Quelle est l’attitude des Canadiens à l’égard des enjeux et de la dynamique des campagnes électorales, ainsi que des partis politiques et de leurs chefs? Ces questions sont au cœur de l’Étude électorale canadienne (ÉÉC), un projet de recherche universitaire mis sur pied en 1965 afin d’examiner divers aspects des élections fédérales. Cette année, l’Étude est coordonnée par le nouveau Consortium de la démocratie électorale (C-Dem).

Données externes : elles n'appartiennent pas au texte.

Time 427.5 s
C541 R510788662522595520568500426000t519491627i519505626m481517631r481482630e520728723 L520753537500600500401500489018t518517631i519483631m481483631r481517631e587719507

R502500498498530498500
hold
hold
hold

Codirigé par la professeure du Département de science politique Allison Harell et sa collègue de l’Université Western Ontario Laura Stephenson, ce réseau de recherche pancanadien lancé en septembre dernier s’intéresse au comportement électoral des Canadiens. Il réunit une vingtaine de partenaires, notamment des chercheurs universitaires, des représentants d’organismes électoraux et d’organisations de la société civile ainsi que des acteurs gouvernementaux. «Les élections sont vitales parce qu’elles permettent à la population d’exprimer ses préférences, mais aussi de tenir les élus responsables de leurs actes, soutient Allison Harell. Le Consortium favorisera la centralisation de ressources et de connaissances afin d’étudier l’état de santé de la démocratie électorale à travers le pays et au fil du temps.»

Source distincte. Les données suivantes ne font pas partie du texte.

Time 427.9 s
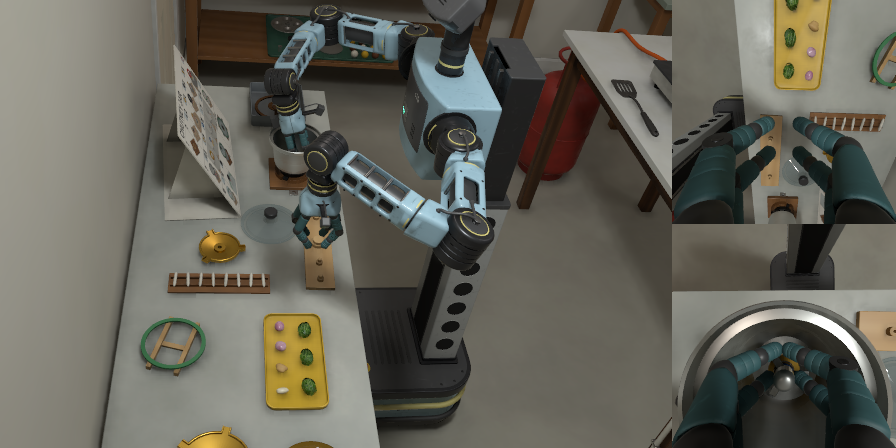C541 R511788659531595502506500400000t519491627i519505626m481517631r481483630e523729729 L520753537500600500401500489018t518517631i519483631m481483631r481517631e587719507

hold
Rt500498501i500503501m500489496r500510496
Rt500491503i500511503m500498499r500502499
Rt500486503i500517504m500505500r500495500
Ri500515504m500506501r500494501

Les chercheurs du Consortium sont actuellement sur le terrain pour recueillir des données tout au long de la campagne électorale fédérale 2019, dans le cadre de l’ÉÉC. «Cette année, l’étude est menée à une échelle plus large que par le passé, soit auprès d’un échantillon de 40 000 personnes, note la professeure. Nous coordonnons également un sondage téléphonique auprès de 4 000 autres répondants choisis de façon aléatoire. Une fois la campagne électorale terminée, nous recontacterons les gens pour une deuxième vague de sondages.»

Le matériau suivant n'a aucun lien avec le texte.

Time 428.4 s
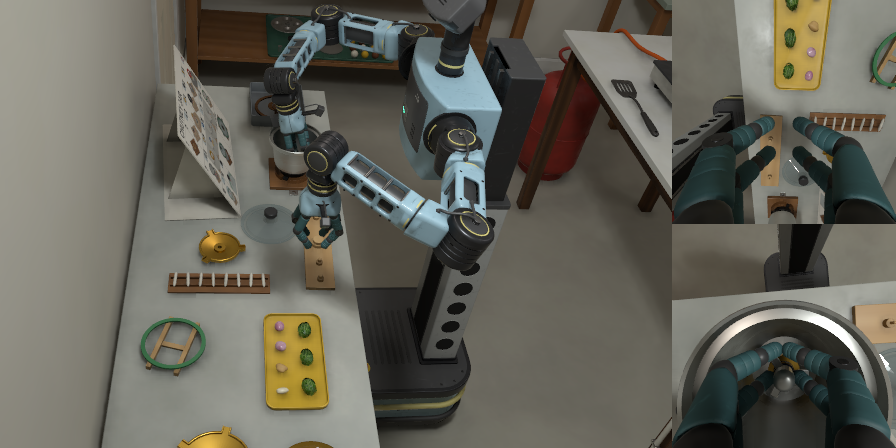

L’objectif principal de l’ÉÉC est d’expliquer la décision des citoyens d’exercer ou non leur droit de vote et, s’ils l’exercent, d’identifier les raisons pour lesquelles ils appuient un parti ou un candidat donné, ainsi que les facteurs qui déterminent les gains et les pertes des partis politiques d’une élection à l’autre. «L’étude vise également à mettre en lumière les similitudes et les différences entre le comportement électoral au Canada et dans d’autres pays», explique Allison Harell. Comparable à d’autres initiatives nationales, telles que les American National Election Studies et la British Election Study, l’ÉÉC permettra de constituer une masse importante de données sur les attitudes et les opinions des Canadiens à l’égard d’un large éventail d’enjeux sociaux, économiques et politiques, et de rendre ces données disponibles auprès des chercheurs provenant de divers horizons: science politique, sociologie, économie, communication et journalisme.
Enquêtes et sondages
Au cours des sept prochaines années, au moyen, entre autres, d’enquêtes en ligne et de sondages téléphoniques, le Consortium se penchera sur le comportement politique des Canadiens aux niveaux fédéral et provincial, et ce, entre les élections et durant les campagnes électorales.
«Le Consortium étudiera aussi diverses formes d’engagement politique des citoyens, (manifestations, actions directes), l’impact des sondages d’opinion sur les électeurs et les décideurs politiques, l’évolution de l’opinion publique sur de grands enjeux politiques, qu’il s’agisse du libre échange avec les États-Unis, de la place du Québec au Canada, de l’immigration ou des droits des minorités ethniques, sexuelles et religieuses», observe la chercheuse.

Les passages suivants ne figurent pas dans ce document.